Le SGP a donc engagé une action en justice contre le ministère fédéral de l'Intérieur devant le tribunal administratif de Berlin. «Alors que le Bureau pour la protection de la Constitution tient sa main protectrice sur les terroristes et finance et contrôle la scène extrémiste de droite via des informateurs confidentiels, quiconque s'oppose au virage à droite et s'oppose aux gangs d’assassins de droite et à l'AfD est placé sous l'observation des services secrets», déclare le SGP.

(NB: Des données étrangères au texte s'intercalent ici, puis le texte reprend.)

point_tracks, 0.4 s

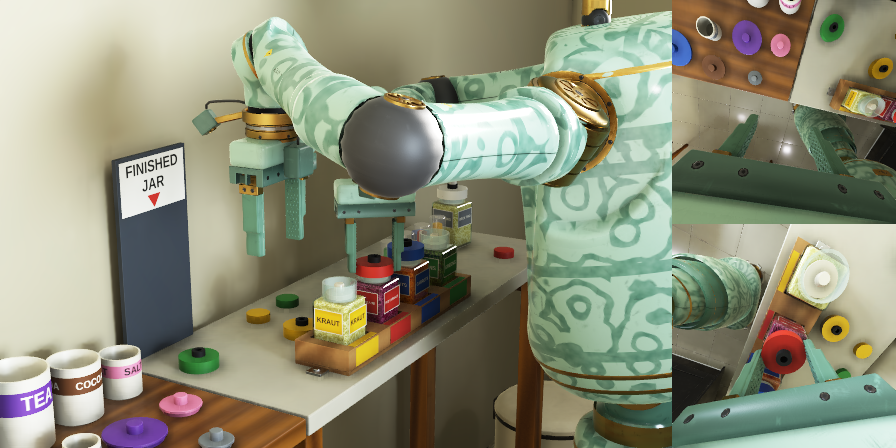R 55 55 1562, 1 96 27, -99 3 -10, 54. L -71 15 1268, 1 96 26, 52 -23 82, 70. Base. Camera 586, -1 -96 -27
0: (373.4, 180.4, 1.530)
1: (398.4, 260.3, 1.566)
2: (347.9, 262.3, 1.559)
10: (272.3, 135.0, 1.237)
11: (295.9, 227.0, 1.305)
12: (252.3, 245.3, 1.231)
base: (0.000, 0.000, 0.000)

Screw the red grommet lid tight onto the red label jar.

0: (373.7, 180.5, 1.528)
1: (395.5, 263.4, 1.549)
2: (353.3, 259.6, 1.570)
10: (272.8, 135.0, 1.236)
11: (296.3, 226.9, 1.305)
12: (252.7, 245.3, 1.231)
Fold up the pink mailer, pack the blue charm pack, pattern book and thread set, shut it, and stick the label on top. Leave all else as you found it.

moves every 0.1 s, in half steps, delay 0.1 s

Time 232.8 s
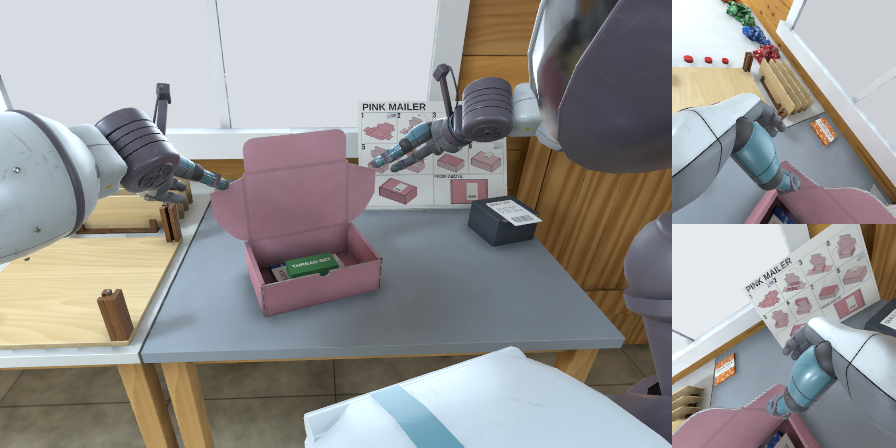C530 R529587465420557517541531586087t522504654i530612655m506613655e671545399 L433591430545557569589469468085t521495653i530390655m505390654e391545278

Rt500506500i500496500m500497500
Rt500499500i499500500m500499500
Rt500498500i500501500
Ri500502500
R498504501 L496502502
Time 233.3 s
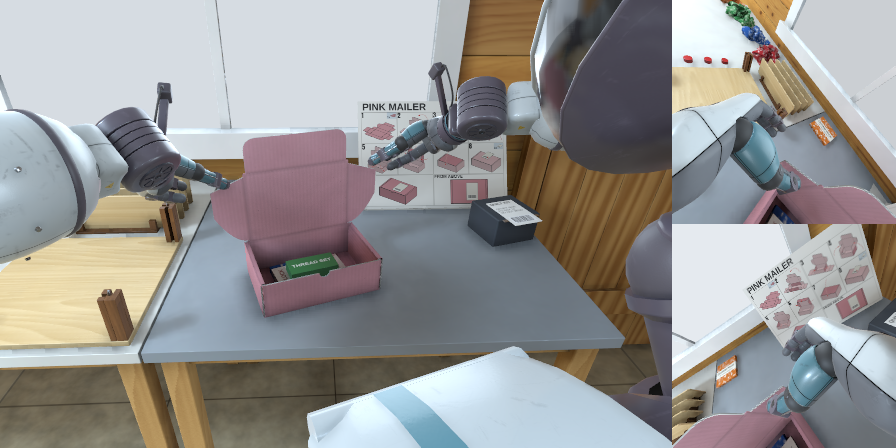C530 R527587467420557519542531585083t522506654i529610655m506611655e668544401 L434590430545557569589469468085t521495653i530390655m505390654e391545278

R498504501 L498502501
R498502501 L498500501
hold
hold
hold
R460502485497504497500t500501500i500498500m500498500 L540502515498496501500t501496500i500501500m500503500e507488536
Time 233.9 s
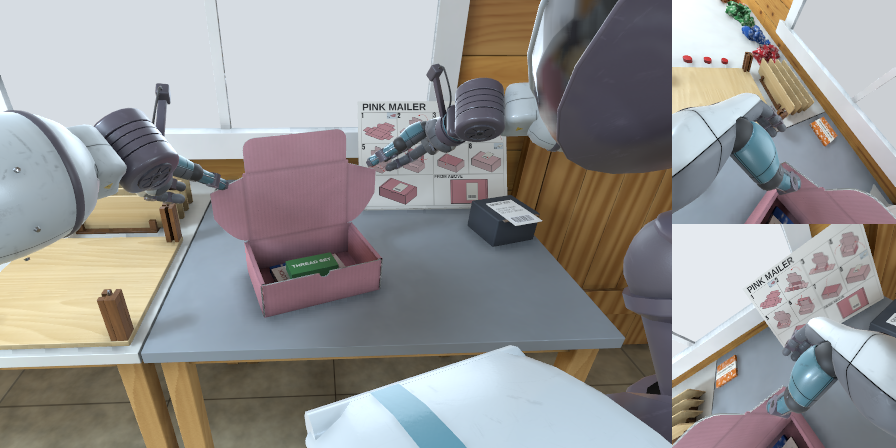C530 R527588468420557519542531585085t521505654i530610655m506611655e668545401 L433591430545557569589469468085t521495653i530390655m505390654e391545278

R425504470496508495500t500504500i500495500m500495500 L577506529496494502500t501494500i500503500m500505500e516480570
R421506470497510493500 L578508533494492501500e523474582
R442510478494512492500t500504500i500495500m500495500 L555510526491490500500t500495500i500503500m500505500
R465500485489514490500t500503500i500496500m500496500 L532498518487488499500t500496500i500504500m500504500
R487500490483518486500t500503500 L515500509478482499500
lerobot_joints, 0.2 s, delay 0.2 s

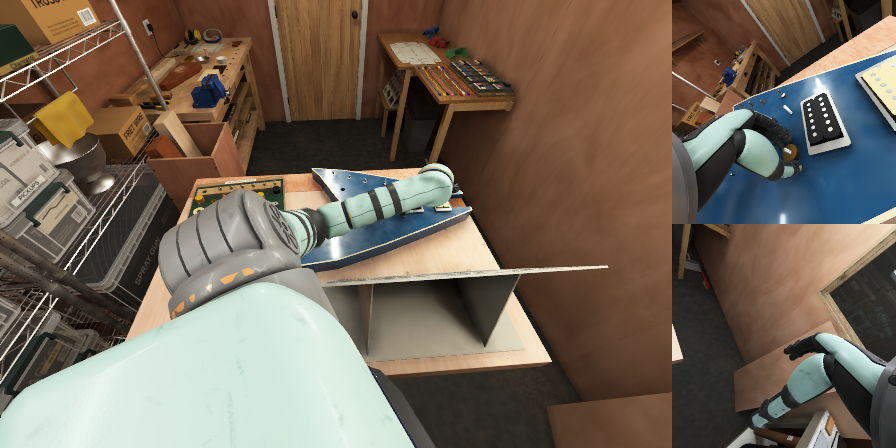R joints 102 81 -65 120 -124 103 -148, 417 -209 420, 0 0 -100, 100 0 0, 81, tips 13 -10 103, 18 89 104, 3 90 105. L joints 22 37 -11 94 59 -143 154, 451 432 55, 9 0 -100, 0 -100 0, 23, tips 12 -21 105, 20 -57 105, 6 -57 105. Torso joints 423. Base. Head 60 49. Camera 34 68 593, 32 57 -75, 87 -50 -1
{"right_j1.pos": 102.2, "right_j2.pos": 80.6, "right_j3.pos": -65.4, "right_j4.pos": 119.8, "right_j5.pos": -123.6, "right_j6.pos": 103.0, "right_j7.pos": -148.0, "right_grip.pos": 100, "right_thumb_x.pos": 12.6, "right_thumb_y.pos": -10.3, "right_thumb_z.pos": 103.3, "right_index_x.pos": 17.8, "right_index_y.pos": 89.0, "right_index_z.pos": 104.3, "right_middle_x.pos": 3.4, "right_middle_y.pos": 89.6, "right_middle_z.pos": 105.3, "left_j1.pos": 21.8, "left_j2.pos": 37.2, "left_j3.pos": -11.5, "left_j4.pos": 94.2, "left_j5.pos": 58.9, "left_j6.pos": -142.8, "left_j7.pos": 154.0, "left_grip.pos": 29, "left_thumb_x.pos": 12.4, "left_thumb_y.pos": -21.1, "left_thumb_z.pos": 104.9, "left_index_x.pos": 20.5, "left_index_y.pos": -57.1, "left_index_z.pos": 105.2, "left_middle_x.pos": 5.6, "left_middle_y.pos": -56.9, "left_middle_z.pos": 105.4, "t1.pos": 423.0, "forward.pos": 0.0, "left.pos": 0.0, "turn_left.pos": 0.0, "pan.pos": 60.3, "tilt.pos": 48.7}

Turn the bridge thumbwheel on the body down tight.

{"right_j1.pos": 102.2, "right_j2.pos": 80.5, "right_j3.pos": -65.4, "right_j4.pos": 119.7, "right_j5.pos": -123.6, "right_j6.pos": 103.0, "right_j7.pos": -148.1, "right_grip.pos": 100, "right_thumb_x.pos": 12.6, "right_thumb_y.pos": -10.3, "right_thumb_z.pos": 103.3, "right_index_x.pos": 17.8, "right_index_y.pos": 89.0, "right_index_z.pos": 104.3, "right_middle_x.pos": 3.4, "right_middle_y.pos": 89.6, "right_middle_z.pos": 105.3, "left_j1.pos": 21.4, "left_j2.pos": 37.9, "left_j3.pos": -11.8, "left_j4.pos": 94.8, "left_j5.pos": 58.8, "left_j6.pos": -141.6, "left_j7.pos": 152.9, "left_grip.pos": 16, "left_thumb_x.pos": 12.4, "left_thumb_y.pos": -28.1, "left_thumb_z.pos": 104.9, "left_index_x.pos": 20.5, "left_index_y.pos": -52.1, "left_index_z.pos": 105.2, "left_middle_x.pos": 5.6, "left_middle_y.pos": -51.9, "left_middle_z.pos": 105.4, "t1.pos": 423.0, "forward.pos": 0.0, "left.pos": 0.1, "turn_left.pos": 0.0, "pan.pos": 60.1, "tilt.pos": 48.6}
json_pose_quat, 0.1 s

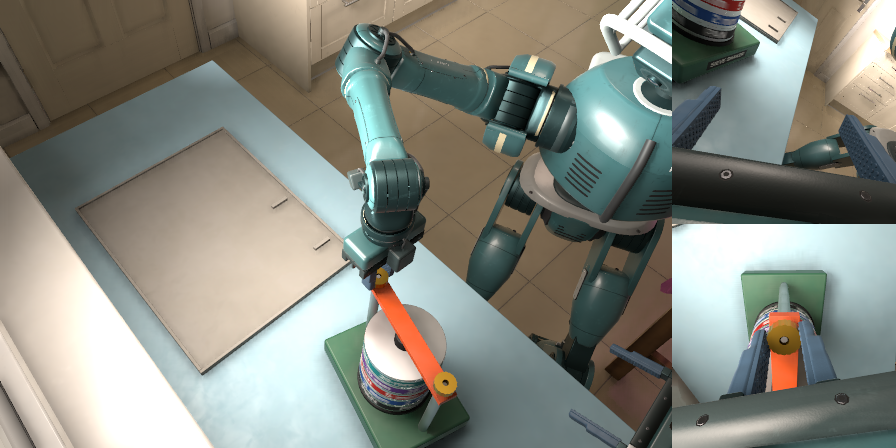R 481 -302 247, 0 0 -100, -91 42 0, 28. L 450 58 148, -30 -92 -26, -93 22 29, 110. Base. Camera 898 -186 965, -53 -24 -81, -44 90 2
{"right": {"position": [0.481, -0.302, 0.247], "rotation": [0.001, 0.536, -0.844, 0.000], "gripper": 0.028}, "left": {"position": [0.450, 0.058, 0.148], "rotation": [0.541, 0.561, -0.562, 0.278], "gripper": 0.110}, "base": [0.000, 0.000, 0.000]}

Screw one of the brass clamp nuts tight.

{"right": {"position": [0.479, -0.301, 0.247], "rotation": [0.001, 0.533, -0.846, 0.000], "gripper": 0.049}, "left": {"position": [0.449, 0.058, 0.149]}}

Depuis que Maassen a été contraint à une retraite anticipée en novembre dernier, il a confirmé à plusieurs reprises cette évaluation. En novembre, il a publié un manifeste fascisant dans l'hebdomadaire suisse Weltwoche , dans lequel il déclarait que «l'avenir de l'Allemagne» et «la stabilité de notre démocratie» étaient menacés par le socialisme. Un mois plus tard, il a déclaré dans le quotidien catholique de droite Tagespost que toute personne appelant à «l'expropriation de tous les soi-disant capitalistes» devrait être classée comme extrémiste de gauche.
Maintenant, invité à l'une des émissions télévisées les plus connues de la télévision publique, il déclare que les terroristes de droite qui traquent les réfugiés et incendient leurs logements ne sont pas des extrémistes.
En même temps, la grande coalition des démocrates-chrétiens et des sociaux-démocrates a donné à Thomas Haldenwang (CDU), qui avait travaillé pendant cinq ans comme adjoint de Maassen, la tâche de poursuivre le cours de l'ancien chef des services secrets. Le rapport du Verfassungsschutz 2019 ne mentionne pas les réseaux terroristes extrémistes de droite dans l'armée, l'AfD et d'autres organisations, tandis que le SGP, les groupes de jeunes de gauche et les antifascistes sont diffamés comme des «extrémistes de gauche».
Ce virage à droite de l'élite politique ne peut être compris que comme le résultat de sa grande peur des mouvements sociaux qui éclatent actuellement dans le monde, et notamment en France. La promotion de positions d'extrême droite et l'action agressive contre les socialistes montrent que la classe dirigeante en Allemagne utilise de plus en plus des méthodes autoritaires et fascistes pour imposer ouvertement sa politique de militarisme et d'inégalité sociale flagrante contre la résistance croissante de la classe ouvrière.